Jak manipulowano ocenami szkód dla środowiska

Decyzję, że obwodnica Augustowa ma przebiegać przez Dolinę Rospudy, zapadały na podstawie nierzetelnych ocen oddziaływania na środowisko.

Pierwsza ocena pochodzi z 1997 r. Wykonał ją Zakład Ekspertyz Ochrony Środowiska "Areo" z Białegostoku. Autorzy "przeoczyli" np., że w Dolinie Rospudy rośnie miodokwiat krzyżowy (jedyne w Polsce stanowisko). Jeśli chodzi o ssaki, nie mogli trafić na wilka i rysia, za to odkryli, że obwodnica może mieć wpływ na wiewiórkę. Z ptakami jeszcze gorzej. Nad Rospudą - według opracowania - znajdują się gatunki, których tam raczej nigdy nie było, a nie ma tych, które tam na pewno żyją. Raport milczy o głuszcu, orliku krzykliwym, bieliku i dzięciole białogrzbietym, choć są to gatunki chronione, które powinny zostać w nim wymienione.

Ale najważniejsze, że w ocenie nie wzięto pod uwagę innych wariantów przebiegu obwodnicy poza tymi, które przecinają bagienną dolinę. Tak jakby z góry założono, którędy obwodnica ma przebiegać.

Pomimo krytyki ze strony naukowców i obrońców przyrody na podstawie tej oceny zatwierdzona została koncepcja programowa obwodnicy i wprowadzono zmiany do miejscowych planów zagospodarowania.

W 1999 r. powstaje kolejna ocena. Rozpatruje już cztery warianty przebiegu obwodnicy, ale nie porównuje ich ze względu na zagrożone wyginięciem ptaki i ssaki, choć zajmuje się liczbą mrowisk.

W 2005 r. powstaje następna ocena. Tym razem dotyczy głównie ptaków, bo dolina już jest w specjalnym unijnym obszarze ochrony ptaków w Puszczy Augustowskiej. Do oceny dołączono szereg opinii, którymi dziś posługują się zwolennicy budowy obwodnicy przez Rospudę.

Tę ocenę odrzuciła Krajowa Komisja Ocen Oddziaływania na Środowisko, która jest ciałem doradczym ministra środowiska.
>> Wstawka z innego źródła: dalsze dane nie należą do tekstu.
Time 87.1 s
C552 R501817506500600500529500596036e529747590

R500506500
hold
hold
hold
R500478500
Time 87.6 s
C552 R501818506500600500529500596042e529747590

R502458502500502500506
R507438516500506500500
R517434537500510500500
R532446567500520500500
Dlaczego? Bo w ogóle nie analizuje wariantów trasy, a to od 2004 r. jest wymagane przez przepisy unijne. Ale nie to zastanawia najbardziej. Pisana na zlecenie białostockiego oddziału Generalnej Dyrekcji Dróg Krajowych i Autostrad ocena znacznie różni się we wnioskach od materiału początkowego.

Powstała głównie na podstawie raportu dwóch znanych podlaskich ornitologów Eugeniusza Pugacewicza i Tomasza Tumiela. Ich raport kończył się słowami: "Straty w awifaunie, jakie spowoduje wybudowanie projektowanej obwodnicy, będą stanowczo zbyt duże, aby można je zaakceptować. Z ornitologicznego punktu widzenia prowadzenie tej drogi w tym miejscu jest absolutnie niedopuszczalne".
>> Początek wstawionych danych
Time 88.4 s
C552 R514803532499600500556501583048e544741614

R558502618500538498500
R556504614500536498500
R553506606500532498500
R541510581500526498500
Tymczasem w ostatecznej wersji ocena, którą przedstawiła GDDKiA, podaje, ile ptaków może się wycofać, ale nie określa, czy to jest wpływ znaczący, czy nie.

Podobnie jest z załączonymi do oceny opiniami. Jedna z nich mówi, że nie wiadomo, jaki będzie wpływ drogi ekspresowej na ptaki. To kompromitujące dla jej autora, gdyż akurat na ten temat istnieje sporo publikacji naukowych.

Warto przypomnieć, że druzgocącą opinię na temat budowy drogi przez Dolinę Rospudy, i to dwukrotnie, wydała skupiająca wybitnych ekspertów Państwowa Rada Ochrony Przyrody. O tym jednak milczą autorytety, na które powołują się drogowcy.